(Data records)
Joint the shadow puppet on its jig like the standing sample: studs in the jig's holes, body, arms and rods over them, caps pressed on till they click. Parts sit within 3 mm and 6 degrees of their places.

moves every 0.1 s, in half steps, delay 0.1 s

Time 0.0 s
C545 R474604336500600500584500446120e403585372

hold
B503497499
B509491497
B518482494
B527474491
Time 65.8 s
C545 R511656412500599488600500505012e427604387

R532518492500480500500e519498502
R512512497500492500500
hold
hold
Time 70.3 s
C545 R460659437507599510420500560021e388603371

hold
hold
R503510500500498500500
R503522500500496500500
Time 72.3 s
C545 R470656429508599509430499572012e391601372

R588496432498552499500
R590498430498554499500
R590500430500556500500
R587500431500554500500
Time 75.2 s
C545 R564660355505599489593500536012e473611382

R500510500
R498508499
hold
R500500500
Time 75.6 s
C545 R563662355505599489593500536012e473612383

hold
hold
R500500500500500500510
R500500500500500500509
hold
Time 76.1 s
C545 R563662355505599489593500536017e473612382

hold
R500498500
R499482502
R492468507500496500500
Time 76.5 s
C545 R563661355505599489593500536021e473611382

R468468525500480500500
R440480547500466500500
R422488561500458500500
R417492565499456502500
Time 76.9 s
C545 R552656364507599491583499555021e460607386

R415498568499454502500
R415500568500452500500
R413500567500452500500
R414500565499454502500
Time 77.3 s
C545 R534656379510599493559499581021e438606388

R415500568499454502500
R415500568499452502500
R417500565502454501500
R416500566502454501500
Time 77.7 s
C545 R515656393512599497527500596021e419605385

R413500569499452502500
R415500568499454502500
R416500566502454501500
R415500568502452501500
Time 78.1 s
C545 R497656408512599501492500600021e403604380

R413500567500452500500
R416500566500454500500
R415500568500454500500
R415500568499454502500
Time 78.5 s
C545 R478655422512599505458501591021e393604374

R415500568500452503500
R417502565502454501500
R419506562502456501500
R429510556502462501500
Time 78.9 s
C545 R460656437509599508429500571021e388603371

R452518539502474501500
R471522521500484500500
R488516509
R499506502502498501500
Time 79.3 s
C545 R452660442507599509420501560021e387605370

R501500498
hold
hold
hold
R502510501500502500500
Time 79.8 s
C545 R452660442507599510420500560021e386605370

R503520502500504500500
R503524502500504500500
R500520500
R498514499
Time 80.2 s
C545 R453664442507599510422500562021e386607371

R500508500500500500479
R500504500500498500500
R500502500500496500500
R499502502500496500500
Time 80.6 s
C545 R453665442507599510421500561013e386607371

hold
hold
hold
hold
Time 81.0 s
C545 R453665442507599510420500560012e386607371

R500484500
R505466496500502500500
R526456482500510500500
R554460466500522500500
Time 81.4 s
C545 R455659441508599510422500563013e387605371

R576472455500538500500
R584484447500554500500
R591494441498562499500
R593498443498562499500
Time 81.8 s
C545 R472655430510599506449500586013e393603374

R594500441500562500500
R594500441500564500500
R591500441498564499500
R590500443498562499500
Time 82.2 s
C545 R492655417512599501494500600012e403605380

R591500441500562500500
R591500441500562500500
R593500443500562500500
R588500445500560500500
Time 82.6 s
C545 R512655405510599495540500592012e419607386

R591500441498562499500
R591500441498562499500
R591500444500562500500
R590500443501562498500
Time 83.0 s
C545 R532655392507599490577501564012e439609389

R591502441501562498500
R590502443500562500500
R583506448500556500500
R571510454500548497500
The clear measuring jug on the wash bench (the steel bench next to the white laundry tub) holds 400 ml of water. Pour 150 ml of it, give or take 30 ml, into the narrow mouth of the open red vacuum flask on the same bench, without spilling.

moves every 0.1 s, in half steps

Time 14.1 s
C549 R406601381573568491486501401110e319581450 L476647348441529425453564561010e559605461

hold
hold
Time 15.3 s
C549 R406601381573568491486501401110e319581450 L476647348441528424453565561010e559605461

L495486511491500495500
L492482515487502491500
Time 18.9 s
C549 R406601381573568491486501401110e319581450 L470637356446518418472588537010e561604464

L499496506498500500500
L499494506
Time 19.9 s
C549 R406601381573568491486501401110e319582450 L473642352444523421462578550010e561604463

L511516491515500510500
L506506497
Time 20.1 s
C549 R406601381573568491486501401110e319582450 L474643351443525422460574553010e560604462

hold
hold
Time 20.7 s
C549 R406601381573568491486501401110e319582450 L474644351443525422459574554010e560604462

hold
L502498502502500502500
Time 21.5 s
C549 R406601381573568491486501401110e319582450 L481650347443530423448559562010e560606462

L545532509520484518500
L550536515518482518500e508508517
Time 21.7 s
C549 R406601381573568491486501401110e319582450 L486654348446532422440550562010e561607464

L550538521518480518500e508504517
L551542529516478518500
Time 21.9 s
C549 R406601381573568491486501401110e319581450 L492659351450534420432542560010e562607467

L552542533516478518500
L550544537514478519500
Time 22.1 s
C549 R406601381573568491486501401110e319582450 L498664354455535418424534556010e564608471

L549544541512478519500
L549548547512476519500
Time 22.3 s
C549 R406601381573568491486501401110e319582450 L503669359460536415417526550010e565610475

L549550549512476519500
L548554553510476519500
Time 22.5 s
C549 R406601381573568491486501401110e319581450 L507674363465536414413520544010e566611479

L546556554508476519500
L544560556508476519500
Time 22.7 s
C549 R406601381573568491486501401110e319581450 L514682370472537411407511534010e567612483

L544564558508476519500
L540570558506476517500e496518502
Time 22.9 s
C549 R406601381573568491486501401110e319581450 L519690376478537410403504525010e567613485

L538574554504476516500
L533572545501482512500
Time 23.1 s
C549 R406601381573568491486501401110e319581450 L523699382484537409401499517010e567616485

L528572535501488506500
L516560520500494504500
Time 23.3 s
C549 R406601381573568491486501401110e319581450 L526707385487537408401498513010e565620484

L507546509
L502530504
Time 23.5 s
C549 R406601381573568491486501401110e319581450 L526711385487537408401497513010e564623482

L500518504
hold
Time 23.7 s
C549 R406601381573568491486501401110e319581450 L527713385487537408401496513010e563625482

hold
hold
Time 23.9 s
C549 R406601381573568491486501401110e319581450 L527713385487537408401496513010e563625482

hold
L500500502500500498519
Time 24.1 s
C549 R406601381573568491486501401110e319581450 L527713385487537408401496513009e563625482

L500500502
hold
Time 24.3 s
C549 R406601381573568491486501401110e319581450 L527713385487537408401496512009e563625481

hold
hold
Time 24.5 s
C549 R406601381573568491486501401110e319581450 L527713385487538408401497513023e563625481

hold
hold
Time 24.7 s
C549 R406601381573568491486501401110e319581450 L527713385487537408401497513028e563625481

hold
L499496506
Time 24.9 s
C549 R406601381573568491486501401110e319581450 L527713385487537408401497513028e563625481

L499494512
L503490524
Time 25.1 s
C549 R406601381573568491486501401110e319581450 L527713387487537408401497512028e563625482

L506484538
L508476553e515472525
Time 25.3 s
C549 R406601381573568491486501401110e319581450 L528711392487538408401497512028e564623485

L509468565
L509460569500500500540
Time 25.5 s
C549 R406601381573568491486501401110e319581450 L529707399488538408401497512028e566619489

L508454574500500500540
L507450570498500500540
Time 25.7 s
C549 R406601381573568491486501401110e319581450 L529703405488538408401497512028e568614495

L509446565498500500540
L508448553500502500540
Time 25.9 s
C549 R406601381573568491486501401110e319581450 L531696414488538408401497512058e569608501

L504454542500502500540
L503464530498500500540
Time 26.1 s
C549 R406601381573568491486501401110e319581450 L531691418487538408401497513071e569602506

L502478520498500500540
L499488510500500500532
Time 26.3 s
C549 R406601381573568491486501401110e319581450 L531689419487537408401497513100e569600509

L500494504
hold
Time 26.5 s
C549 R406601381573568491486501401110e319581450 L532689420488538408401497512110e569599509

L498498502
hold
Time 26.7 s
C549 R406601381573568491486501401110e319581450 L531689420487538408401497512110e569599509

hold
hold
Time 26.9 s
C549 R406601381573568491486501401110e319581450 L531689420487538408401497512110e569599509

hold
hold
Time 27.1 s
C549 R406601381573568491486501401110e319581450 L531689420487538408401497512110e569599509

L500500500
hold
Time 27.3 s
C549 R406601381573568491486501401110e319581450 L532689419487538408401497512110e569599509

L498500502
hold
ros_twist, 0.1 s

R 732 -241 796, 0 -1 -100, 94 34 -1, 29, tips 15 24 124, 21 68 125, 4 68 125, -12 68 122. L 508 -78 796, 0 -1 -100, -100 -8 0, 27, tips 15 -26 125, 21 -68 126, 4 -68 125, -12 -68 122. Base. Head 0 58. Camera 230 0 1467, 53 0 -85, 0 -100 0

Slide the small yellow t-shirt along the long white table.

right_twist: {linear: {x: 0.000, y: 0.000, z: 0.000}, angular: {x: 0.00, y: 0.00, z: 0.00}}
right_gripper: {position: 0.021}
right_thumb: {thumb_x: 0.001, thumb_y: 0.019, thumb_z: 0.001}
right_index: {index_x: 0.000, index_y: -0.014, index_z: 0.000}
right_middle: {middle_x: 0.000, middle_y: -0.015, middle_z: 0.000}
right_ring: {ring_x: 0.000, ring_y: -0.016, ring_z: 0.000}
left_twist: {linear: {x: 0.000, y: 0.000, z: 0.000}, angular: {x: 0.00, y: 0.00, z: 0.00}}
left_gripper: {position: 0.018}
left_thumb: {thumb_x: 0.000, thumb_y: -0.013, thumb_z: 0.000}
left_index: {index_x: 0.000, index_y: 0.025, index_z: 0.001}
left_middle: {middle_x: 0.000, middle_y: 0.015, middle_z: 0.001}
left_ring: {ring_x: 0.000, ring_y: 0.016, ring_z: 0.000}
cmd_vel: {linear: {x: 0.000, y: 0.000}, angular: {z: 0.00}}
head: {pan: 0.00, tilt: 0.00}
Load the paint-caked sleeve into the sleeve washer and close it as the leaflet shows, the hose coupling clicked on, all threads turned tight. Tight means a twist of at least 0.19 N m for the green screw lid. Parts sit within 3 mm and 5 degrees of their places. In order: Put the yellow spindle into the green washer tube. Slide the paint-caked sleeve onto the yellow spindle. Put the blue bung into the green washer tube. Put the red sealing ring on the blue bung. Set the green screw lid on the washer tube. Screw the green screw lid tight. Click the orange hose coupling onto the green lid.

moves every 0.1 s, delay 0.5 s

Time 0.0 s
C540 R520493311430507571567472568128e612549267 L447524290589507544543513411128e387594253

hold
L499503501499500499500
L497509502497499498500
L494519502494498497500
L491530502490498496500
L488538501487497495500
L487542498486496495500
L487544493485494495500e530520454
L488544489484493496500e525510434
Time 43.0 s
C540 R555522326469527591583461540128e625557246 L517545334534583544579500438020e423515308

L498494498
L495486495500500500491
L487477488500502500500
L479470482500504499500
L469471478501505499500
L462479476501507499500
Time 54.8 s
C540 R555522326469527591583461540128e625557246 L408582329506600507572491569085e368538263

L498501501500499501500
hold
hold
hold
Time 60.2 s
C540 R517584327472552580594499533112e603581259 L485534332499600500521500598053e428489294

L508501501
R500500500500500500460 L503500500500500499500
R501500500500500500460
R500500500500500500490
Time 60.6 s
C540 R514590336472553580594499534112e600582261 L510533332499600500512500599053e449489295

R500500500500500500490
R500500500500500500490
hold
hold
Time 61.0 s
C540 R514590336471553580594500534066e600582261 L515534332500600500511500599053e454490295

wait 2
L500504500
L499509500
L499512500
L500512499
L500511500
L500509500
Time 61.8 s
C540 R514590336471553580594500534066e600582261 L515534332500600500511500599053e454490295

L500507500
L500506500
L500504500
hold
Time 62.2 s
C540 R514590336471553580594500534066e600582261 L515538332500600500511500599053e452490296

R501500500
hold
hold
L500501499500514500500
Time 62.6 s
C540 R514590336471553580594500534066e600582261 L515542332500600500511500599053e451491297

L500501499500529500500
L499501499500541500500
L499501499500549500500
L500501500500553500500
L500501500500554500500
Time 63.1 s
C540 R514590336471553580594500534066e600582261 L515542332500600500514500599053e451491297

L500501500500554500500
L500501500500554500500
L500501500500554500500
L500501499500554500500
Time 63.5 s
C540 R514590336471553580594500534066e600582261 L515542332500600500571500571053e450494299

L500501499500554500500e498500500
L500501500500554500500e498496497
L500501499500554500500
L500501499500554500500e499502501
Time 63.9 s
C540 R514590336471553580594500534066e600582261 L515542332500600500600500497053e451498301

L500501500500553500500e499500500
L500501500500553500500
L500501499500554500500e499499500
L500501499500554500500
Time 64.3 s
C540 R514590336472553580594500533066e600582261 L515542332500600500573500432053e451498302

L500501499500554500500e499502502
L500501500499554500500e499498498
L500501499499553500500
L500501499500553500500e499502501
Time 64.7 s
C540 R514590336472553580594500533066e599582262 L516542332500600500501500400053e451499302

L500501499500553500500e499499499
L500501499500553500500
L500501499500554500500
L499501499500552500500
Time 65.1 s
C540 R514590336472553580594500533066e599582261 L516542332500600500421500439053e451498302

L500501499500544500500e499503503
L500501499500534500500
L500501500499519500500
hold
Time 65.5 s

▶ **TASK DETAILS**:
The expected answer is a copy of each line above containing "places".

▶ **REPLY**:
Joint the shadow puppet on its jig like the standing sample: studs in the jig's holes, body, arms and rods over them, caps pressed on till they click. Parts sit within 3 mm and 6 degrees of their places.
Load the paint-caked sleeve into the sleeve washer and close it as the leaflet shows, the hose coupling clicked on, all threads turned tight. Tight means a twist of at least 0.19 N m for the green screw lid. Parts sit within 3 mm and 5 degrees of their places. In order: Put the yellow spindle into the green washer tube. Slide the paint-caked sleeve onto the yellow spindle. Put the blue bung into the green washer tube. Put the red sealing ring on the blue bung. Set the green screw lid on the washer tube. Screw the green screw lid tight. Click the orange hose coupling onto the green lid.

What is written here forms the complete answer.